SUSI students
- Alyona Pyzhikova — Russia
- Antreas Antonopoulos — Cyprus
- Briyandan Baheerathan — Norway
- Bruna Moreira — Portugal
- Damiano Campini — Italy
- Dmitrij Shuliak — Belarus
- Drita Velaj — Italy
- Hela Mohamed — Spain
- Inari Ahokas — Finland
- Ines Bensaid — France
- Jamie Verschoor — The Netherlands
- Janis Berzins — Latvia
- Justicia Minkah-Premo — United Kingdom
- Lauren Lehane — Ireland
- Lina Shi — The Netherlands
- Matas Kaminskas — Lithuania
- Mykola Kravets — Ukraine
- Selma Brodrej — Sweden
- Stavros Malkidis — Greece
- Stephan Johansen — Norway
- Tiago Franco — Portugal
- Zsuzsanna Larsen — Hungary
Stephan Johansen has traveled quite a few times to the United States from his home in Oslo, Norway.
“Pretty much up and down the East Coast,” he says.
His trips include a visit to South Carolina but, standing on the deck of the Hunter Museum of American Art, looking out over the Tennessee River, he feels like he’s finally found the South he’s always heard about.
“Southern hospitality is real,” he says.
It’s a common theme brought up by many of the 22 foreign students like Johansen who are at UTC for about a month to dive into American culture, American business and American politics.
“In doing our lectures and in our visits to companies, we will learn a lot of tools that we can apply in our home countries,” says Tiago Franco from Portugal.
For the second year in a row, the College of Business and the Center for Global Education are hosting undergrads from 18 countries for four weeks. The students are here as part of the U.S. Department of State’s Study at the U.S. Institute for Student Leaders (SUSI). The State Department works with nonprofit FHI 360 to administer the program.
Classroom lectures, hands-on activities, leadership development and working and meeting with Americans, both on UTC’s campus and throughout Chattanooga, are part of the program. The students also participate in community service with such organizations as the Red Cross and Habitat for Humanity.
“The social entrepreneurship focus of this program allows us to teach the students techniques used by start-up companies to develop, fund and execute solutions to social, cultural or environmental issues,” says Dr. Robert Dooley, dean of the College of Business.
“Chattanooga’s start-up community offers some amazing examples of innovative and entrepreneurial thinking,” he says. “Our hope — and the goal of the SUSI program — is that these students take that knowledge and share it in their own communities.”

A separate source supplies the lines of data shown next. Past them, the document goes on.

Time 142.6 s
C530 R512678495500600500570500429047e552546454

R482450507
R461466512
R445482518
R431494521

After only a week at UTC, Franco, a business administration major, says he’s already developed “a new mindset about social entrepreneurship.”

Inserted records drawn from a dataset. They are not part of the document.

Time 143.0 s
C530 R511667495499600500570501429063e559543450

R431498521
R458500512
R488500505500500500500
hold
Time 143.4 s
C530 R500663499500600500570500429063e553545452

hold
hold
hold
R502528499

“It’s a broader vision about what we can do and also tools on how to implement projects because we have many ideas and we find many needs, but it’s really hard to put all our ideas into action,” he says.
Not so different
Zsuzsanna Larsen from Hungary says she’s “generally interested in helping other people.” Majoring in law, she hopes to use what’s she is learning at UTC to “double up,” mixing social entrepreneurship with legal knowledge.
Justicia Minkah-Premo, another law major who lives in the United Kingdom, came to the same conclusion.
“Besides having a passion for business, I also have a passion for solving social issues,” she says.
Seeing the success of such American companies as Apple, Microsoft and Google, she figures the program at UTC “will be a really good advantage for me” by combining the business-oriented classes with the community outreach component.
“I’m also gaining a lot of communication skills, teamworking skills, and I’m trying to think of a way to combine both social enterprise and corporate law together. That way I can help small-start businesses with my legal knowledge into one.”
Still tourists
Except for the swirling mass of accents, the SUSI students look and act like most American college students. They laugh a lot, talk almost constantly. They clown around. They play cornhole at the Chattanooga Choo Choo.
And they take smartphone photos — lots of smartphone photos — at the Hunter Museum of American Art. Bluff View Sculpture Garden. Coolidge Park. The Incline.
But even with all the classroom studies and community service projects, there’s still time to simply be a tourist in Chattanooga. For Minkah-Premo, one thing sticks out.
“I’ve never been to a city that had this much art,” she says. “Everywhere I turn I see a painting on the wall or something. I really love it.”
Others are fascinated with what, to Chattanooga residents, are familiar sights.
In Coolidge Park, underneath the Walnut Street Bridge, Inari Ahokas stares up in wonder at the structure, saying it’s one of the most awesome bridges she’s ever seen.
But now the Finnish student has a decision to make: Is the Walnut Street Bridge the most awe-inspiring bridge she’s ever seen or is it the London Tower Bridge?
“I don’t know which one is cooler,” she says.
Despite their wide-ranging backgrounds, the students also say there are more similarities between them than differences.
“We came from so many different countries but we’ve found a real nice group,” Franco says. “They’re interesting people with lots of ideas that can complement each other.”